En este contexto, cabe señalar las características de la sociedad del conocimiento como son: la ausencia de fronteras (el conocimiento viaja sin ninguna posibilidad de muros), la existencia de una movilidad ascendente (es fácil adquirir educación) y los medios de producción están a la mano (se requiere siempre el conocimiento para desarrollar la tarea); todo esto atravesado, impregnado, por las apuestas digitales que han permitido que este mismo conocimiento, y esta sociedad de la nueva economía pueda ser cada vez más productiva, competitiva e innovadora.

Asumidas las características del cambio de la sociedad actual y en relación con las IES (es decir, con la educación superior) es de resaltar que esta misma resulta tocada, interpelada, por esta nueva sociedad en varios aspectos que podríamos resumir así:

• La mirada que el Estado y la sociedad tienen de las IES: se exige de estas mayor calidad, investigación, cobertura y proyección social. Se demanda mayor logro en la investigación aplicada, en la formación de alto nivel, en la equidad social y en la conexión con el sector productivo. Se evidencia que los cambios sociales son cada día mayores, más profundos y las IES deberán vivir en tensión constante para dar mejores respuestas a estos cambios.

• Cambios en la manera de producir y trabajar: se requieren personas con competencias y conocimientos desarrollados, capaces de interactuar con nuevos modelos de gestión, producción y comercialización. De allí, que los cambios en las IES sean necesarios, y que ese paradigma tradicional de formación sea cuestionado, generando un nuevo reto en el cómo formar a esos trabajadores del presente de la sociedad del conocimiento.
• Se ha dado una amplia diversificación en la institucionalidad de la generación de conocimiento: no sólo el conocimiento se produce hoy en los centros universitarios tradicionales. La hegemonía de las IES tiende a diluirse en la creación de otras formas de generar el conocimiento que requiere la sociedad y que compiten en calidad y desarrollo.

• Se consolida la economía del conocimiento. Este es y será un factor de producción en todo el panorama de la economía mundial. Aquí nace un reto claro para las IES que tendrán que construir sociedades del conocimiento. Ello implica cambios relacionados con la internacionalización de su quehacer misional y con la actualización de sus planes curriculares y de sus propuestas de programas académicos desde las áreas de conocimiento (sin saber ciencia cierta cuáles serán las profesiones del futuro), con una mayor profundidad e impacto de las dinámicas investigativas, con las innovaciones pedagógicas -en coherencia con las tecnologías de la información y comunicación-, y por supuesto, con mejores indicadores de gestión.
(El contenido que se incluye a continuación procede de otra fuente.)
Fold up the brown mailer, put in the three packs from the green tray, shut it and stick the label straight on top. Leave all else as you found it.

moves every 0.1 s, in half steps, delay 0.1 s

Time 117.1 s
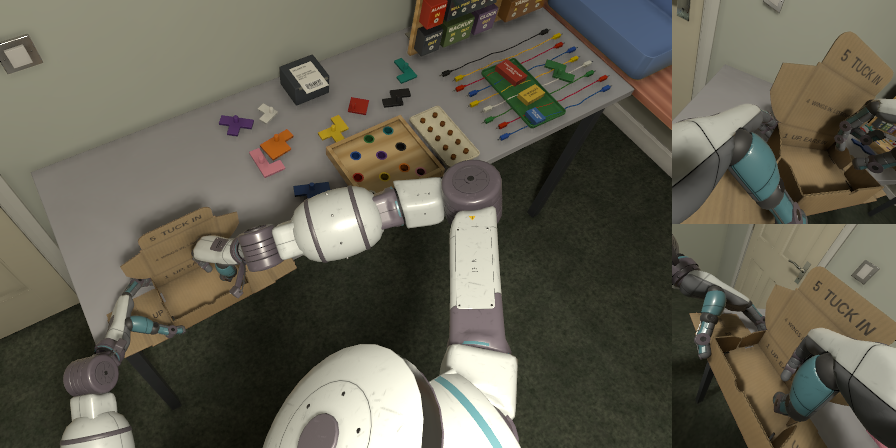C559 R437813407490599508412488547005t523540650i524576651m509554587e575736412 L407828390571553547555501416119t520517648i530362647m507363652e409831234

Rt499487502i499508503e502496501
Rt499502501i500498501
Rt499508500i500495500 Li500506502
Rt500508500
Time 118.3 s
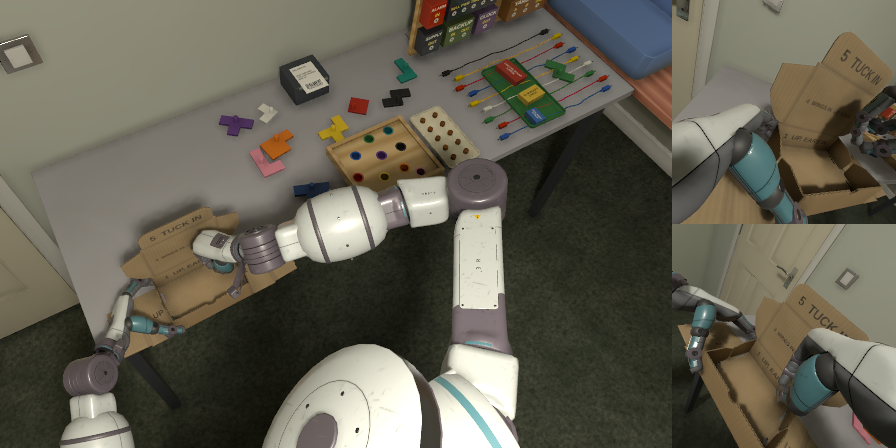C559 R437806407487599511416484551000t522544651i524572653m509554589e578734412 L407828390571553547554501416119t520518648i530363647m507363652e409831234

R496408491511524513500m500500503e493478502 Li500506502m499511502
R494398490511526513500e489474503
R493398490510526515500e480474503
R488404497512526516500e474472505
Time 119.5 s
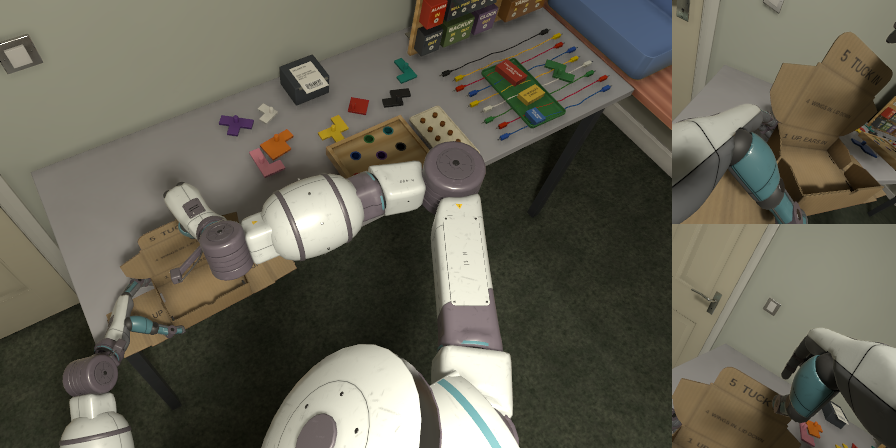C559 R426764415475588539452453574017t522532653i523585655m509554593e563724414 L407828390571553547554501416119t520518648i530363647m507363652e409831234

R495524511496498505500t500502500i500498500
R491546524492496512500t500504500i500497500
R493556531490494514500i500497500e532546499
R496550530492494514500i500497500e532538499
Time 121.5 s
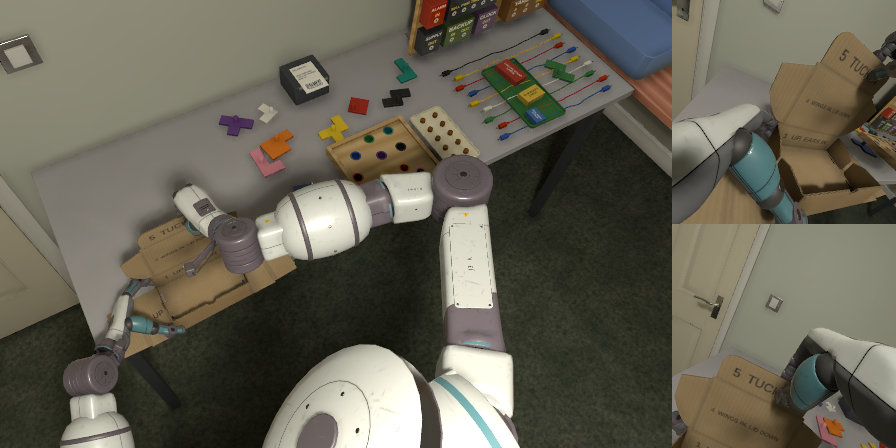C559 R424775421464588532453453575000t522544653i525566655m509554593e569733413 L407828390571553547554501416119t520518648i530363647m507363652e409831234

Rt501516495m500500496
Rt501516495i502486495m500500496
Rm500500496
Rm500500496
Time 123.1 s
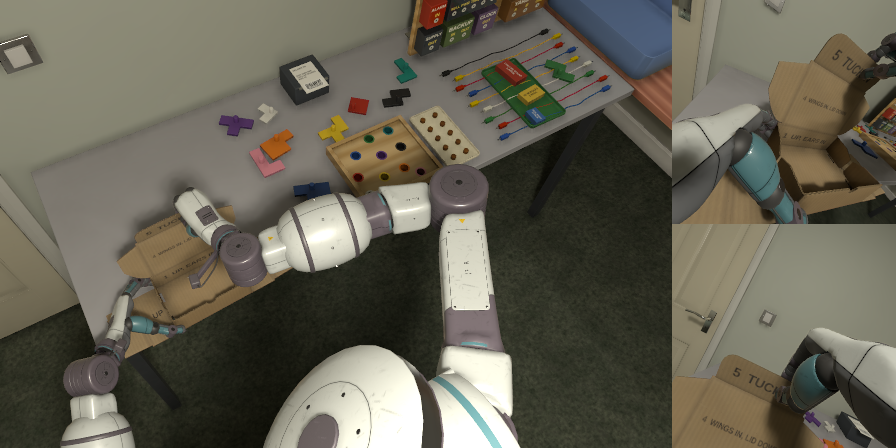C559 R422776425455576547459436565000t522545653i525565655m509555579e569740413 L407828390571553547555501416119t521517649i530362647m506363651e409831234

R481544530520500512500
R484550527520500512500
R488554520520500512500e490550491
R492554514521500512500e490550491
Podemos pensar en las diversas amenazas, pero mucho más en las oportunidades para propiciar efectos positivos en el crecimiento económico, inclusión social, equidad y pertinencia de la misma educación superior, solución a problemas sociales, mejor acceso a la información, al conocimiento y a las habilidades, a las competencias y a las experticias profesionales, etc.